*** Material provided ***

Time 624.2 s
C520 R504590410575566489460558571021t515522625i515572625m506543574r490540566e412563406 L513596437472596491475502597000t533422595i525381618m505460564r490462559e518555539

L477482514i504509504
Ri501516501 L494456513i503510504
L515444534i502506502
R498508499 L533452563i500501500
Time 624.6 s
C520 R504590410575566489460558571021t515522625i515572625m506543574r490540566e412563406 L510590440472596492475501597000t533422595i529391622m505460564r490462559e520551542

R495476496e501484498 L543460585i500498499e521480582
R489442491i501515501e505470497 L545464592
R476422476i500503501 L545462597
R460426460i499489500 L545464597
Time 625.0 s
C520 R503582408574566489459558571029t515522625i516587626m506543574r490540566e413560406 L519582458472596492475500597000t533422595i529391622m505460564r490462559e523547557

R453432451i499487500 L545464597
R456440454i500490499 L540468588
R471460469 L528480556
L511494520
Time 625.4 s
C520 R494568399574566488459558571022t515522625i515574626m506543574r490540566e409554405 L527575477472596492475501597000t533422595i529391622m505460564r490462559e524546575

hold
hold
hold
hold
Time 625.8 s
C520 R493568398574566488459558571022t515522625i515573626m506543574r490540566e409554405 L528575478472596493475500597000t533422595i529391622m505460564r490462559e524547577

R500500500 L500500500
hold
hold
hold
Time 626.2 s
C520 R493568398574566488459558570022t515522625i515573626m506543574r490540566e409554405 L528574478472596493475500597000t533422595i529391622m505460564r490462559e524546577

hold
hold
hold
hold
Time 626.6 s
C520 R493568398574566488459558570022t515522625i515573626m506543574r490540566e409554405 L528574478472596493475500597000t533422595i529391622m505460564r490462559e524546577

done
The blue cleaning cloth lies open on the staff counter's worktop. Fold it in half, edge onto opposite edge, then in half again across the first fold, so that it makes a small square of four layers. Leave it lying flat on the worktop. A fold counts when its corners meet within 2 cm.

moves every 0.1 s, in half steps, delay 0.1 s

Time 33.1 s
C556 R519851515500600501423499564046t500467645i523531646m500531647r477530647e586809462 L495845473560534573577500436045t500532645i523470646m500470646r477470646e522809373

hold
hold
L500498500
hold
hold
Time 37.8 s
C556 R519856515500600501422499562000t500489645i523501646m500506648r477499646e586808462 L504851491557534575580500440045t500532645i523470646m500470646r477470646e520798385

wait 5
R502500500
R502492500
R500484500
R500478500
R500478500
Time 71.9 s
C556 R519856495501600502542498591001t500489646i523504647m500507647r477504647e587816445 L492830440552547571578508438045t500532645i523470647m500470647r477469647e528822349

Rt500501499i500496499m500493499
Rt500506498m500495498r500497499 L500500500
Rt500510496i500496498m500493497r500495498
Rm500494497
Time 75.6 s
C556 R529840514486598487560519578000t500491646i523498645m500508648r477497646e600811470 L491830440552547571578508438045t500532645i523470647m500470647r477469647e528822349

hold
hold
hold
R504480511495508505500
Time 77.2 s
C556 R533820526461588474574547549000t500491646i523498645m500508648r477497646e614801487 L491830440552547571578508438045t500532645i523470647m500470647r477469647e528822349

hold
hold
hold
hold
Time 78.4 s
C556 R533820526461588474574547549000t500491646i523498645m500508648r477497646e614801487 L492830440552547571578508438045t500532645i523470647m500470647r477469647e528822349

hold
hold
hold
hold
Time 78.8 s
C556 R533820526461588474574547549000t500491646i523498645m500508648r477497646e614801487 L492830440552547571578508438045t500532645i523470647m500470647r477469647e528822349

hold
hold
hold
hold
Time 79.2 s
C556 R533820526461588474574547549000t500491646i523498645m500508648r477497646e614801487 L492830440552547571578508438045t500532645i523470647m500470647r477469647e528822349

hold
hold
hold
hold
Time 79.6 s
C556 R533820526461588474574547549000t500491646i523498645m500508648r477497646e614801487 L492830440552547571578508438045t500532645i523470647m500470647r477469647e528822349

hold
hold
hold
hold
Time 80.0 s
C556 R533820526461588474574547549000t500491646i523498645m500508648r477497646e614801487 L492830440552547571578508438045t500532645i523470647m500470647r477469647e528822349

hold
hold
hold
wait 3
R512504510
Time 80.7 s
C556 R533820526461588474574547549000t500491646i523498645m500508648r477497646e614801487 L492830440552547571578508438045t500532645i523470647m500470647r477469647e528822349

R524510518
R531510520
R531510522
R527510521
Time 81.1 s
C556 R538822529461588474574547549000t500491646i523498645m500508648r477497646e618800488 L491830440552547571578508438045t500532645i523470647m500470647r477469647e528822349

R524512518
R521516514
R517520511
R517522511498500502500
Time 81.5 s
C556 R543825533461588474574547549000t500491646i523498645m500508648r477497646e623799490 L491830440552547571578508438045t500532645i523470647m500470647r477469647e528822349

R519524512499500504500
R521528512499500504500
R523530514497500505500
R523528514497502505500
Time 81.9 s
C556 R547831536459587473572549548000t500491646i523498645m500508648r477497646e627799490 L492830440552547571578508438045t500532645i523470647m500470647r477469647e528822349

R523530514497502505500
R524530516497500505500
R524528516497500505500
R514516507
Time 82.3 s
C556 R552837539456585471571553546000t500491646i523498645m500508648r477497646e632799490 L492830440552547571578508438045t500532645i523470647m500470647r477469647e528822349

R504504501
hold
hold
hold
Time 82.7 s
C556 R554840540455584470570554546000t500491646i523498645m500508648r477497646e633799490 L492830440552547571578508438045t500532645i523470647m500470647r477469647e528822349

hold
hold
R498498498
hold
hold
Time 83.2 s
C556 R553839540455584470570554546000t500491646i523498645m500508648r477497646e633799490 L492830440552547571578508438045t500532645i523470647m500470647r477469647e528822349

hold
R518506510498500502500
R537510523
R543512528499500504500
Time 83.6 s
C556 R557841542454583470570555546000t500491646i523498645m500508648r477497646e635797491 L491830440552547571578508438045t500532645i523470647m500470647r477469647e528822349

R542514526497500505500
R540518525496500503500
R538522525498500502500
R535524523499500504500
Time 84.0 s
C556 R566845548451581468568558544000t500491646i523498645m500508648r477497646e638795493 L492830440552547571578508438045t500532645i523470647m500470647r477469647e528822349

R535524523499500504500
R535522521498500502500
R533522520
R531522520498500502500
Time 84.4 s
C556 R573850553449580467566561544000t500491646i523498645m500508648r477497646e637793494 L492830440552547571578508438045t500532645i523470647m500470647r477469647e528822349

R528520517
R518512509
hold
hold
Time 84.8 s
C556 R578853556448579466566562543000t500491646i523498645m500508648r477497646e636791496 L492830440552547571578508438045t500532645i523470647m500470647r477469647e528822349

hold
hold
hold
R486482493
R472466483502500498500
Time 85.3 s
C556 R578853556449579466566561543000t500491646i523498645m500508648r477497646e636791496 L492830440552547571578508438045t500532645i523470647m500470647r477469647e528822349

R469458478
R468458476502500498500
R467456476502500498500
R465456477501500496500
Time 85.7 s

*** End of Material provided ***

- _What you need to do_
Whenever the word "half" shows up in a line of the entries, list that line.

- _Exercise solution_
The blue cleaning cloth lies open on the staff counter's worktop. Fold it in half, edge onto opposite edge, then in half again across the first fold, so that it makes a small square of four layers. Leave it lying flat on the worktop. A fold counts when its corners meet within 2 cm.
moves every 0.1 s, in half steps, delay 0.1 s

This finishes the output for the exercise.